Дарья вроде бы задумалась, заухитрялась... А Меркульева сызнова обожгла колючая беда, непредвиденная потеря Дуни и Федоса. Ушли они тайно в поход с Нечаем на Хиву. Атаман узнал об этом токмо через три месяца. Догнать и вернуть их было уже невозможно. Никто не ведал, каким путем двинулась в набег казачья ватага. Да и не было а этих степях и пустынях дорог и путей. Федоска обманул отца так: вроде бы подчинился, двинулся на челне с кузнецом и Бориской к Магнит-горе, чтобы узнать, где схоронена утайная войсковая казна. Но на третий день пути он сказался больным и скользнул по реке обратно. В городок юнец вернулся ночью, спрятался в избе у Ермошки и присоединился к походу голутвы на Хиву. Нечай взял Федоску с радостью:
— Казаком будешь!
Дуня обхитрила мать и отца еще проще. Она отпросилась в Астрахань недели через две после ухода Нечая в набег. Дарья выделила дочери сорок золотых на покупки и расходы. Глашка с Дуней собрались в дорогу. Юницы ушли из городка на таясь, с купеческим караваном. Но на дальнем причале они покинули баржу, купили три кибитки и двинулись в степь! Ушли по следам Нечая. Ермошка и Федос оставляли для них по пути условные метки. А Меркульев-то полагал, что Федоска шастает у Магнит-горы, запоминает глазами, где упрятано сокровище. О Дуняше атаман и думать не хотел. Ушла девка в Астрахань. Ну и пусть! Очень уж много с ней забот. Когда казаки жгли бабку Евдокию, пришлось Дуняшу побить, связать и закрыть в чулане. Рвалась она, глупая, на защиту ведьмы.
Дарья первой поняла, что Дуня и Глашка убежали за Нечаем, когда купцы вновь появились с товарами из Астрахани.
— Не пошли твои девки с нами в море, не пожелали на астраханский базар поглядеть, — сообщили коробейники.
К осени вернулся с Магнит-горы одиноко на челне Бориска. А Кузьма там надорвался, таская глыбы руды, и умер. Борис три дня горевал, растерялся. Но знакомые башкирцы пришли плавить крицу, они помогли ему схоронить отца.
Меркульев бежал на причал быстрее всех, когда узнал, что вернулся сын кузнеца сиротой.
— Кузьма успел показать, где спрятана казна? — сгорбился атаман.

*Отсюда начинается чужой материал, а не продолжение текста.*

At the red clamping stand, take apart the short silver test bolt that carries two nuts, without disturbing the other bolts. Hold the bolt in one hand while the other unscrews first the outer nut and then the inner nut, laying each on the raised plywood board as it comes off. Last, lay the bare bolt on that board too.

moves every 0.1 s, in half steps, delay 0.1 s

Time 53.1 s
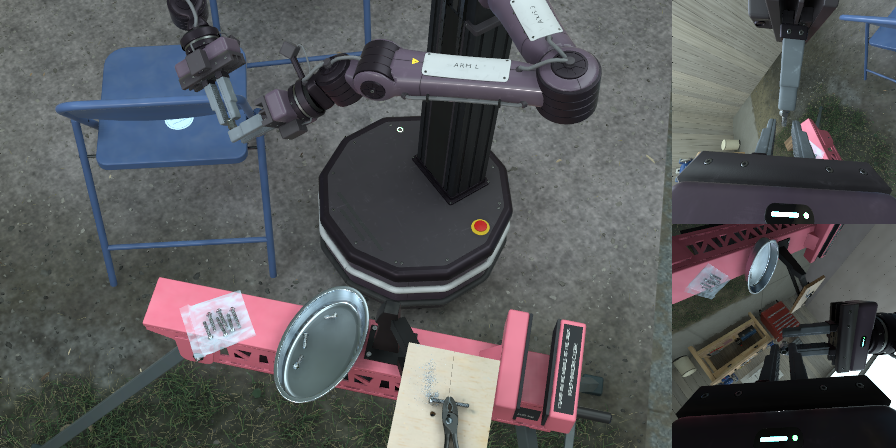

— Показал. Бочки с динарами на реке Гумбейке. А кувшин с кольцами и самоцветами мы перепрятали. Зарыли в пещерке на Сосновой горе.
— Где такая гора?
— Возле нашей избушки, рядом с Магнит-горой.
— Башкирцы ходят в тех местах часто?
— Нет, очень редко. Приходит один старик раз в год, выжигает в ямах крицы. Места пустынны. Нет пути туда с любой стороны.
«И не будет в ближайшие сто лет!» — подумал атаман.
Своего умершего друга Кузьму не помянул Меркульев добрым словом. Атаман не мог его простить за уход к Нечаю Федоски. Потому проклинал кузнеца:
— Дьявол волосатый! Чтоб тебя трижды в могиле перевернуло! Хвастливо обещал сто пушек железных изладить, две тыщи сабель отковать. А не изладил ни одной пушки! А сабель и сотни не сделал. Надорвался и сдох! Чтоб тебя черти на том свете порвали твоими же кузнечными клещами! Пошто не вернулся, когда Федоска сказался больным и навострился обратно? Поди, рад был открыть схорон токмо своему сыну?
Бориска угадывал мысли атамана, оправдывался:
— Отец мой поверил, что Федос приболел, Игнат Ваныч. Не догадывался он об ухитрении.
— А ты ведал? Говорь правду!
— Я знал, что он уйдет с Нечаем. Но выдать его мне было неможно!